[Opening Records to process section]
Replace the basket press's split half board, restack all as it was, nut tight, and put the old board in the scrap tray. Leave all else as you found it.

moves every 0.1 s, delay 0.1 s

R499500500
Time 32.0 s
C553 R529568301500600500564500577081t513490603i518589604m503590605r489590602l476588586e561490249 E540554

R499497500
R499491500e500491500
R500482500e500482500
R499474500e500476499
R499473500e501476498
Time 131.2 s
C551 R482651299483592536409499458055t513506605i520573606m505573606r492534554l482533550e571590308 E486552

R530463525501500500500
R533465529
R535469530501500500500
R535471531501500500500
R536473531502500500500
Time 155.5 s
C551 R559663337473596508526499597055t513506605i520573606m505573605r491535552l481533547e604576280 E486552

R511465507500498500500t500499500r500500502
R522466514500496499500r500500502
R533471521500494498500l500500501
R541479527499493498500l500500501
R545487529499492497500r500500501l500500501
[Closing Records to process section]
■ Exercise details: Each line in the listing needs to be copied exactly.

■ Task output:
Replace the basket press's split half board, restack all as it was, nut tight, and put the old board in the scrap tray. Leave all else as you found it.

moves every 0.1 s, delay 0.1 s

R499500500
Time 32.0 s
C553 R529568301500600500564500577081t513490603i518589604m503590605r489590602l476588586e561490249 E540554

R499497500
R499491500e500491500
R500482500e500482500
R499474500e500476499
R499473500e501476498
Time 131.2 s
C551 R482651299483592536409499458055t513506605i520573606m505573606r492534554l482533550e571590308 E486552

R530463525501500500500
R533465529
R535469530501500500500
R535471531501500500500
R536473531502500500500
Time 155.5 s
C551 R559663337473596508526499597055t513506605i520573606m505573605r491535552l481533547e604576280 E486552

R511465507500498500500t500499500r500500502
R522466514500496499500r500500502
R533471521500494498500l500500501
R541479527499493498500l500500501
R545487529499492497500r500500501l500500501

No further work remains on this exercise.